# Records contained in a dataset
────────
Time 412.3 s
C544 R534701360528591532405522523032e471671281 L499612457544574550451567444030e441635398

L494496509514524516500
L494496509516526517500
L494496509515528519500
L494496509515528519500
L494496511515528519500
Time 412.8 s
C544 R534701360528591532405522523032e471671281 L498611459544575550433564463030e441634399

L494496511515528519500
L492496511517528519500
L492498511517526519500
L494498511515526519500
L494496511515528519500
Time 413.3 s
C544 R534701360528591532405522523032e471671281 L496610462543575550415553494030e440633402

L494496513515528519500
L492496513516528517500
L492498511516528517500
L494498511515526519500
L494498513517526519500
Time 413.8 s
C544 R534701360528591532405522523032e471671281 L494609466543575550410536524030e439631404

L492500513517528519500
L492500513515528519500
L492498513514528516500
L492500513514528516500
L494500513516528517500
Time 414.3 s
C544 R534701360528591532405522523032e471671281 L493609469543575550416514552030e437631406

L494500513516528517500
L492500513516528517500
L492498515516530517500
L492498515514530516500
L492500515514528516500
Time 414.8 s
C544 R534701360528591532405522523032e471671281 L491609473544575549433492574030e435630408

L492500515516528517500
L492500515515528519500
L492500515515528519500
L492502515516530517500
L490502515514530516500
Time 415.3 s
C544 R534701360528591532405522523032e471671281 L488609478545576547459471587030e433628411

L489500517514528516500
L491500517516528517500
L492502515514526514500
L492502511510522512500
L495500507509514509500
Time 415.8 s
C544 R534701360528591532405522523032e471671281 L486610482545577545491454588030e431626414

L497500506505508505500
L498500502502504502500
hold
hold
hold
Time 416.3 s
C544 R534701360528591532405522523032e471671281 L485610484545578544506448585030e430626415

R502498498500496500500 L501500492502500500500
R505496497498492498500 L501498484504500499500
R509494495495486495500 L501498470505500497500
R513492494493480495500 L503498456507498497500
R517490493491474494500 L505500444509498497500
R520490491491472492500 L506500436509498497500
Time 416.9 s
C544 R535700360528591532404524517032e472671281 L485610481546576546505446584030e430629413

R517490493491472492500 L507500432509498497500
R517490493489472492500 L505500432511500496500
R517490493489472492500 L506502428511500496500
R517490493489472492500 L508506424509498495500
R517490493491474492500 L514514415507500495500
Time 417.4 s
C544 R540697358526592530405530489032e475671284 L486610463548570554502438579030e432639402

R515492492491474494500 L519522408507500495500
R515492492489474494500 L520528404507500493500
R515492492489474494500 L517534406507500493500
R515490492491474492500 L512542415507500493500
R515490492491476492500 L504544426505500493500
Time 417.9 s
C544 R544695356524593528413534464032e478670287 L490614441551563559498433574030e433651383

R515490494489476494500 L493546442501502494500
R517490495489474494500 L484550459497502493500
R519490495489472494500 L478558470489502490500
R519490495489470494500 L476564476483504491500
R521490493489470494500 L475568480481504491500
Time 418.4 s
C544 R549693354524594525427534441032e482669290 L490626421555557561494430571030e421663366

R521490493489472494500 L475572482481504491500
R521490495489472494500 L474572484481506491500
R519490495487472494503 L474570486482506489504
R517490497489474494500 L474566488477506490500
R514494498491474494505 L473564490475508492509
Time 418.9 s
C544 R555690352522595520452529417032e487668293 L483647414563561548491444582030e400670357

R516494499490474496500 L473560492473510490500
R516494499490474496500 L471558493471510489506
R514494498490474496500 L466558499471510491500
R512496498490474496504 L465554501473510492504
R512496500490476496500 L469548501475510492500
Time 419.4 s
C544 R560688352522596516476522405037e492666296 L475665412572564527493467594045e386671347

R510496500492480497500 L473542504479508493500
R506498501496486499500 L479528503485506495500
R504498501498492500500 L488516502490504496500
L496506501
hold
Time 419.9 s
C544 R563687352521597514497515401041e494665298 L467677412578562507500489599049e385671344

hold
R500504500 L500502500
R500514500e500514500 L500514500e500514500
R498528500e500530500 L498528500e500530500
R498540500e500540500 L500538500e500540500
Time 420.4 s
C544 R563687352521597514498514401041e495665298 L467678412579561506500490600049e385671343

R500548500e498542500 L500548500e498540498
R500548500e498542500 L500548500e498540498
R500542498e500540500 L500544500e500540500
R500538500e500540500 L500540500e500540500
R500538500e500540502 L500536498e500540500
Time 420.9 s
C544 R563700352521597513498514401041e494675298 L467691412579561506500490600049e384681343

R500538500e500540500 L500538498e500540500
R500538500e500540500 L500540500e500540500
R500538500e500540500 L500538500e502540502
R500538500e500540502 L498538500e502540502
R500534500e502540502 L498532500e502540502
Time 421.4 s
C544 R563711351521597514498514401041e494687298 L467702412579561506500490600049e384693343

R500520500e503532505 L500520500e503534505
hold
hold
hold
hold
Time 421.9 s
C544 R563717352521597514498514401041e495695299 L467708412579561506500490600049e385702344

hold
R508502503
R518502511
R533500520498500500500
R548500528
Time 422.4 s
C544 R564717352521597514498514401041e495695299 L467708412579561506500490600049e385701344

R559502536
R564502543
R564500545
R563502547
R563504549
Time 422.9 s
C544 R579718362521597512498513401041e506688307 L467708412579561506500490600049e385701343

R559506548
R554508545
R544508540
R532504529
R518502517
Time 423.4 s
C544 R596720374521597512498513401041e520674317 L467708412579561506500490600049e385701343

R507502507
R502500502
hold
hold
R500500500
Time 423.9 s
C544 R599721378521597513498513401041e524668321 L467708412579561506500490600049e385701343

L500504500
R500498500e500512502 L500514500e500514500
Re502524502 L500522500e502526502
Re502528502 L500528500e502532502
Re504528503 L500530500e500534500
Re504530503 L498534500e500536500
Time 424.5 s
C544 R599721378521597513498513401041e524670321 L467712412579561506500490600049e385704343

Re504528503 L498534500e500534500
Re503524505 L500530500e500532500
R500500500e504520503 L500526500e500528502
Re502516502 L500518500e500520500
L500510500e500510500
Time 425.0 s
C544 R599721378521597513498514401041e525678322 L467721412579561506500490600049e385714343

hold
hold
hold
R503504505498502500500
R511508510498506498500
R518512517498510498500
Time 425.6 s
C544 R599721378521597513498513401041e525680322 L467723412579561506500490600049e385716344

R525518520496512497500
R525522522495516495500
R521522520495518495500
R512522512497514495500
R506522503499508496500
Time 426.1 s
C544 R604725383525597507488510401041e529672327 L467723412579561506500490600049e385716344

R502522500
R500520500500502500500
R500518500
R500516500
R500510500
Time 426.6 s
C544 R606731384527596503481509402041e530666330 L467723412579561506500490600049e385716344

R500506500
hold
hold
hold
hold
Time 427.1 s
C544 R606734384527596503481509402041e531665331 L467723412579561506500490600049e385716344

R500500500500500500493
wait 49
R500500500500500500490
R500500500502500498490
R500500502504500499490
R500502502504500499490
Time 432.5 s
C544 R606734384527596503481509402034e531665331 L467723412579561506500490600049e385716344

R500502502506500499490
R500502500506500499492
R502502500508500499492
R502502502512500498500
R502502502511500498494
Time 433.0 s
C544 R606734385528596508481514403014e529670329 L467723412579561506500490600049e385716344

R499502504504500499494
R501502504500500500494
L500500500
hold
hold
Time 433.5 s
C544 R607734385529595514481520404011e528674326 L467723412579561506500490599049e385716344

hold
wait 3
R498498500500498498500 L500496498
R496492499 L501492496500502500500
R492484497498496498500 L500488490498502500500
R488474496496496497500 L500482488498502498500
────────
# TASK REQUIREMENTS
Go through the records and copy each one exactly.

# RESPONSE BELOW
Time 412.3 s
C544 R534701360528591532405522523032e471671281 L499612457544574550451567444030e441635398

L494496509514524516500
L494496509516526517500
L494496509515528519500
L494496509515528519500
L494496511515528519500
Time 412.8 s
C544 R534701360528591532405522523032e471671281 L498611459544575550433564463030e441634399

L494496511515528519500
L492496511517528519500
L492498511517526519500
L494498511515526519500
L494496511515528519500
Time 413.3 s
C544 R534701360528591532405522523032e471671281 L496610462543575550415553494030e440633402

L494496513515528519500
L492496513516528517500
L492498511516528517500
L494498511515526519500
L494498513517526519500
Time 413.8 s
C544 R534701360528591532405522523032e471671281 L494609466543575550410536524030e439631404

L492500513517528519500
L492500513515528519500
L492498513514528516500
L492500513514528516500
L494500513516528517500
Time 414.3 s
C544 R534701360528591532405522523032e471671281 L493609469543575550416514552030e437631406

L494500513516528517500
L492500513516528517500
L492498515516530517500
L492498515514530516500
L492500515514528516500
Time 414.8 s
C544 R534701360528591532405522523032e471671281 L491609473544575549433492574030e435630408

L492500515516528517500
L492500515515528519500
L492500515515528519500
L492502515516530517500
L490502515514530516500
Time 415.3 s
C544 R534701360528591532405522523032e471671281 L488609478545576547459471587030e433628411

L489500517514528516500
L491500517516528517500
L492502515514526514500
L492502511510522512500
L495500507509514509500
Time 415.8 s
C544 R534701360528591532405522523032e471671281 L486610482545577545491454588030e431626414

L497500506505508505500
L498500502502504502500
hold
hold
hold
Time 416.3 s
C544 R534701360528591532405522523032e471671281 L485610484545578544506448585030e430626415

R502498498500496500500 L501500492502500500500
R505496497498492498500 L501498484504500499500
R509494495495486495500 L501498470505500497500
R513492494493480495500 L503498456507498497500
R517490493491474494500 L505500444509498497500
R520490491491472492500 L506500436509498497500
Time 416.9 s
C544 R535700360528591532404524517032e472671281 L485610481546576546505446584030e430629413

R517490493491472492500 L507500432509498497500
R517490493489472492500 L505500432511500496500
R517490493489472492500 L506502428511500496500
R517490493489472492500 L508506424509498495500
R517490493491474492500 L514514415507500495500
Time 417.4 s
C544 R540697358526592530405530489032e475671284 L486610463548570554502438579030e432639402

R515492492491474494500 L519522408507500495500
R515492492489474494500 L520528404507500493500
R515492492489474494500 L517534406507500493500
R515490492491474492500 L512542415507500493500
R515490492491476492500 L504544426505500493500
Time 417.9 s
C544 R544695356524593528413534464032e478670287 L490614441551563559498433574030e433651383

R515490494489476494500 L493546442501502494500
R517490495489474494500 L484550459497502493500
R519490495489472494500 L478558470489502490500
R519490495489470494500 L476564476483504491500
R521490493489470494500 L475568480481504491500
Time 418.4 s
C544 R549693354524594525427534441032e482669290 L490626421555557561494430571030e421663366

R521490493489472494500 L475572482481504491500
R521490495489472494500 L474572484481506491500
R519490495487472494503 L474570486482506489504
R517490497489474494500 L474566488477506490500
R514494498491474494505 L473564490475508492509
Time 418.9 s
C544 R555690352522595520452529417032e487668293 L483647414563561548491444582030e400670357

R516494499490474496500 L473560492473510490500
R516494499490474496500 L471558493471510489506
R514494498490474496500 L466558499471510491500
R512496498490474496504 L465554501473510492504
R512496500490476496500 L469548501475510492500
Time 419.4 s
C544 R560688352522596516476522405037e492666296 L475665412572564527493467594045e386671347

R510496500492480497500 L473542504479508493500
R506498501496486499500 L479528503485506495500
R504498501498492500500 L488516502490504496500
L496506501
hold
Time 419.9 s
C544 R563687352521597514497515401041e494665298 L467677412578562507500489599049e385671344

hold
R500504500 L500502500
R500514500e500514500 L500514500e500514500
R498528500e500530500 L498528500e500530500
R498540500e500540500 L500538500e500540500
Time 420.4 s
C544 R563687352521597514498514401041e495665298 L467678412579561506500490600049e385671343

R500548500e498542500 L500548500e498540498
R500548500e498542500 L500548500e498540498
R500542498e500540500 L500544500e500540500
R500538500e500540500 L500540500e500540500
R500538500e500540502 L500536498e500540500
Time 420.9 s
C544 R563700352521597513498514401041e494675298 L467691412579561506500490600049e384681343

R500538500e500540500 L500538498e500540500
R500538500e500540500 L500540500e500540500
R500538500e500540500 L500538500e502540502
R500538500e500540502 L498538500e502540502
R500534500e502540502 L498532500e502540502
Time 421.4 s
C544 R563711351521597514498514401041e494687298 L467702412579561506500490600049e384693343

R500520500e503532505 L500520500e503534505
hold
hold
hold
hold
Time 421.9 s
C544 R563717352521597514498514401041e495695299 L467708412579561506500490600049e385702344

hold
R508502503
R518502511
R533500520498500500500
R548500528
Time 422.4 s
C544 R564717352521597514498514401041e495695299 L467708412579561506500490600049e385701344

R559502536
R564502543
R564500545
R563502547
R563504549
Time 422.9 s
C544 R579718362521597512498513401041e506688307 L467708412579561506500490600049e385701343

R559506548
R554508545
R544508540
R532504529
R518502517
Time 423.4 s
C544 R596720374521597512498513401041e520674317 L467708412579561506500490600049e385701343

R507502507
R502500502
hold
hold
R500500500
Time 423.9 s
C544 R599721378521597513498513401041e524668321 L467708412579561506500490600049e385701343

L500504500
R500498500e500512502 L500514500e500514500
Re502524502 L500522500e502526502
Re502528502 L500528500e502532502
Re504528503 L500530500e500534500
Re504530503 L498534500e500536500
Time 424.5 s
C544 R599721378521597513498513401041e524670321 L467712412579561506500490600049e385704343

Re504528503 L498534500e500534500
Re503524505 L500530500e500532500
R500500500e504520503 L500526500e500528502
Re502516502 L500518500e500520500
L500510500e500510500
Time 425.0 s
C544 R599721378521597513498514401041e525678322 L467721412579561506500490600049e385714343

hold
hold
hold
R503504505498502500500
R511508510498506498500
R518512517498510498500
Time 425.6 s
C544 R599721378521597513498513401041e525680322 L467723412579561506500490600049e385716344

R525518520496512497500
R525522522495516495500
R521522520495518495500
R512522512497514495500
R506522503499508496500
Time 426.1 s
C544 R604725383525597507488510401041e529672327 L467723412579561506500490600049e385716344

R502522500
R500520500500502500500
R500518500
R500516500
R500510500
Time 426.6 s
C544 R606731384527596503481509402041e530666330 L467723412579561506500490600049e385716344

R500506500
hold
hold
hold
hold
Time 427.1 s
C544 R606734384527596503481509402041e531665331 L467723412579561506500490600049e385716344

R500500500500500500493
wait 49
R500500500500500500490
R500500500502500498490
R500500502504500499490
R500502502504500499490
Time 432.5 s
C544 R606734384527596503481509402034e531665331 L467723412579561506500490600049e385716344

R500502502506500499490
R500502500506500499492
R502502500508500499492
R502502502512500498500
R502502502511500498494
Time 433.0 s
C544 R606734385528596508481514403014e529670329 L467723412579561506500490600049e385716344

R499502504504500499494
R501502504500500500494
L500500500
hold
hold
Time 433.5 s
C544 R607734385529595514481520404011e528674326 L467723412579561506500490599049e385716344

hold
wait 3
R498498500500498498500 L500496498
R496492499 L501492496500502500500
R492484497498496498500 L500488490498502500500
R488474496496496497500 L500482488498502498500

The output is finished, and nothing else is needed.